If there’s one point the “how to succeed” literature agrees upon, it’s that confidence and a positive attitude are the underpinnings of achievement. Well, if there were “how to fail” literature, it would be full of stories of overconfidence and overpositivism.
Those who have collected the most failures are often the ones who offer the most advice, making assertions with stunning absence of self-doubt. The ones quickly rebounding in their lives and careers are different. They ask the most questions. Said another way, it’s the difference between know-it-alls and learn-it-alls.
• When things go bad, go with them.
In the physics of failure, the critical factor is momentum. The “tipping point” was a health or business failure, being laid off, an arrest, drug habit or divorce. Financial and personal problems tumble down together.
For many of these men, living out their own versions of “Jerry Springer” scenes, their salvation came when they walked away. One young man told of the day his wife introduced him to the man whose baby she was carrying: “I shook his hand and said, 'Thank you – she’s your problem now,’ and walked out for good.”
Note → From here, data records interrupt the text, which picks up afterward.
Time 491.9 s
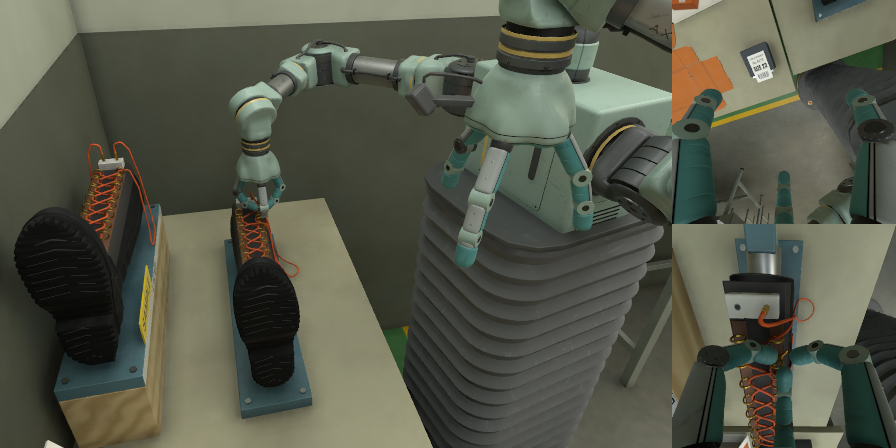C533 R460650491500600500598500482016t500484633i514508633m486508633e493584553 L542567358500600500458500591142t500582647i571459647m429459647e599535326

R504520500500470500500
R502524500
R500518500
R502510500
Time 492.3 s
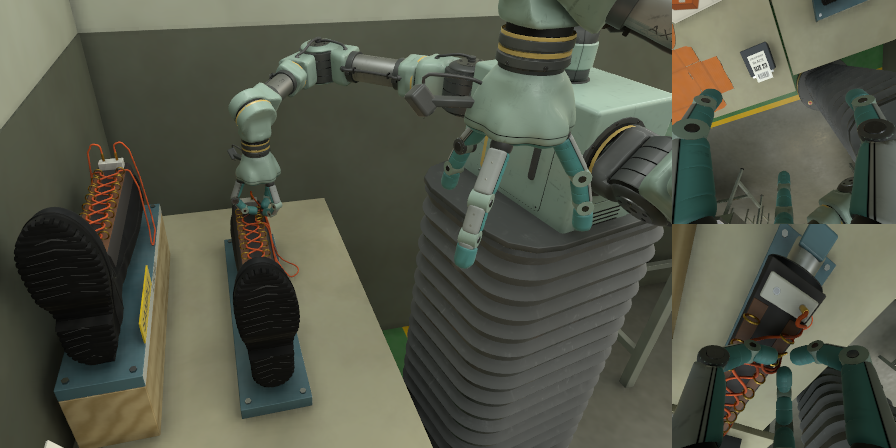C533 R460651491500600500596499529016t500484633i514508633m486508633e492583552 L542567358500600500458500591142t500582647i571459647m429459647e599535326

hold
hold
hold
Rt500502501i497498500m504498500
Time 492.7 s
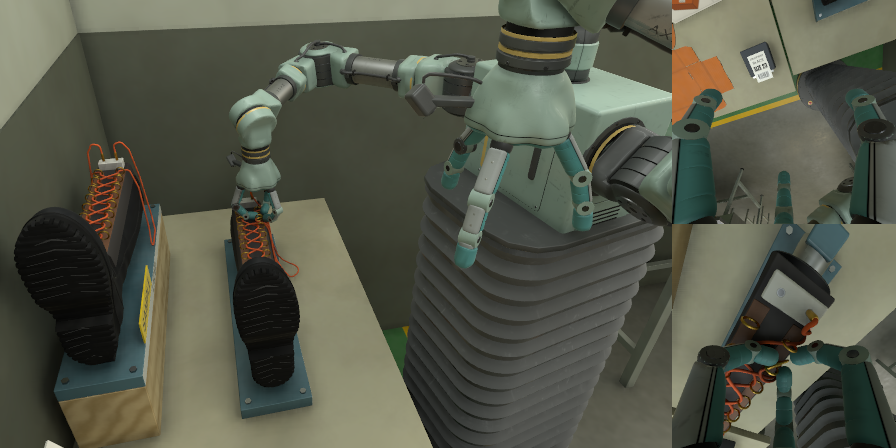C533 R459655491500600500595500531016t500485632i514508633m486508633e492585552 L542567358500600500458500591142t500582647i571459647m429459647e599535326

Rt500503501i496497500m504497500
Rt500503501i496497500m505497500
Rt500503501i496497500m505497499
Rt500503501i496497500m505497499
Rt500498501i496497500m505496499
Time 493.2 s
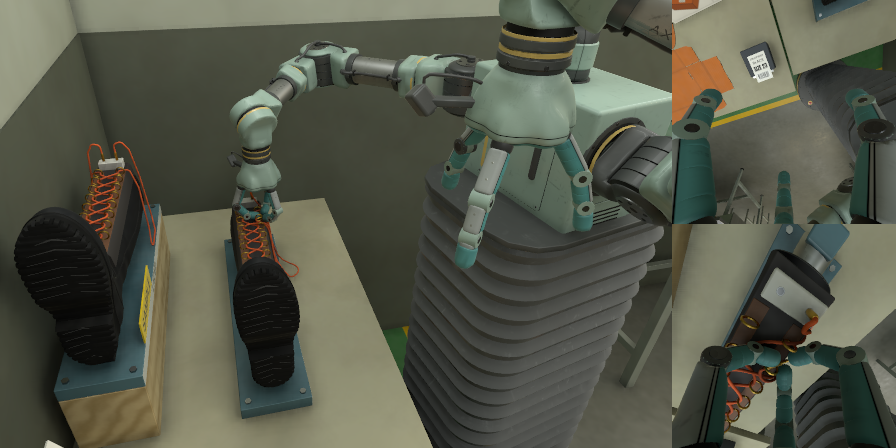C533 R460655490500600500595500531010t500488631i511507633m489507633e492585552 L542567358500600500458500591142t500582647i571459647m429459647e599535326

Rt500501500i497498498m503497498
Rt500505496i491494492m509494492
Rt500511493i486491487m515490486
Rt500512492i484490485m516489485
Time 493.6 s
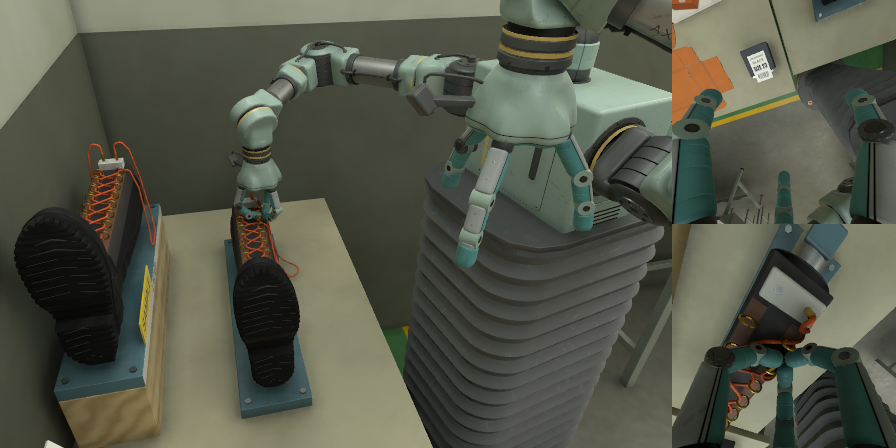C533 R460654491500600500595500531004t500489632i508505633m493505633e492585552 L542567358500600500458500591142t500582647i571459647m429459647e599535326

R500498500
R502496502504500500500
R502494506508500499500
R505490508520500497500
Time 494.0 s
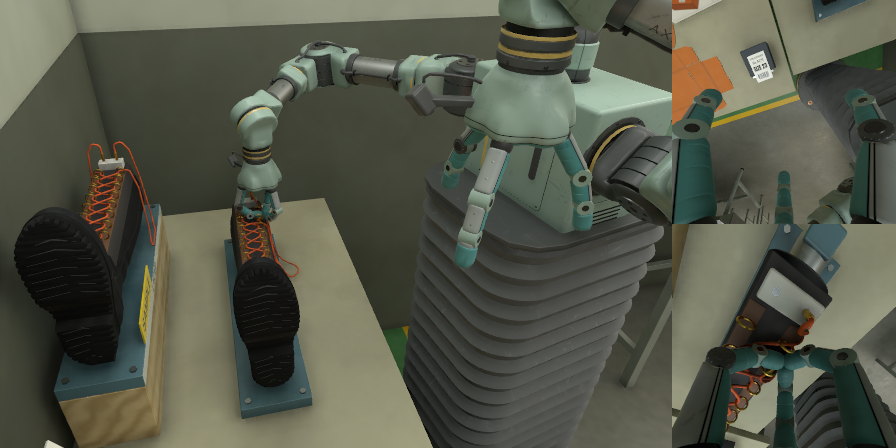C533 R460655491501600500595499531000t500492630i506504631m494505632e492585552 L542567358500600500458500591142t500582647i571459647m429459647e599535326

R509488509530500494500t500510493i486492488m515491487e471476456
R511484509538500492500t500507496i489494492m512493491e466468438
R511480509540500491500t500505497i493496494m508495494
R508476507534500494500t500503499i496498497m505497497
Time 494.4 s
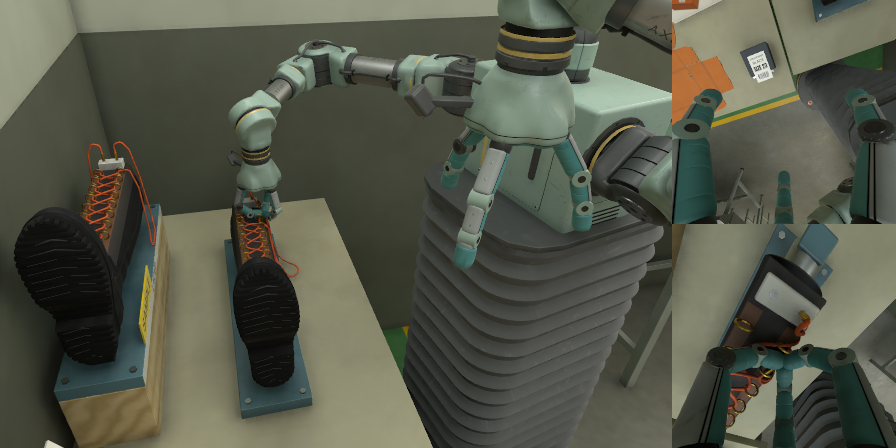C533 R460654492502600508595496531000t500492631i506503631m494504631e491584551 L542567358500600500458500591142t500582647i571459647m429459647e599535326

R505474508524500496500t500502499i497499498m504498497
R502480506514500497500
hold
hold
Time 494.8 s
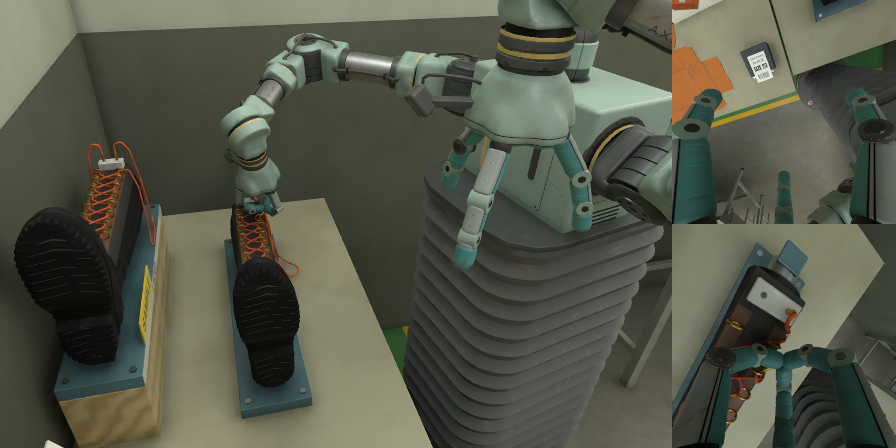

Having left dreadful environments, the men most likely to succeed have found the humility to understand that they are not stronger than their environment. As one of the recovering addicts put it: “I don’t have to just avoid ‘using,’ I have to avoid ‘using behavior.’ That means giving up all my old friends.” Misery doesn’t just love company, it has an active recruiting program.
• Believe that your job is a dead end.
Every job is a dead end if your end is dead. What people who fail often rarely understand is that every job is an audition.
• Believe that “we’re all in this alone.”
Despite all we hear about the brutal new economic realities, there is still plenty of kindness in strangers. There are still people willing to help. Let’s end with one such story of helping, one perfect for the Christmas season.
Having been kicked out of his apartment, and eventually those of all his friends, a young man was wandering the streets one night when he tried the doors of a nearby church, found one unlocked and spent the rest of the night curled up in a pew. He was awakened by a group of the ladies of the church.
To their credit, the women of the Presbyterian church did not get the police; they got breakfast. They also got him a motel room for the next night and then found him a spot in the men’s center. Those women did more than get him a meal or a place to sleep, they made him want to be like them, made him want to be one of those giving help, which is a marvelous definition of success.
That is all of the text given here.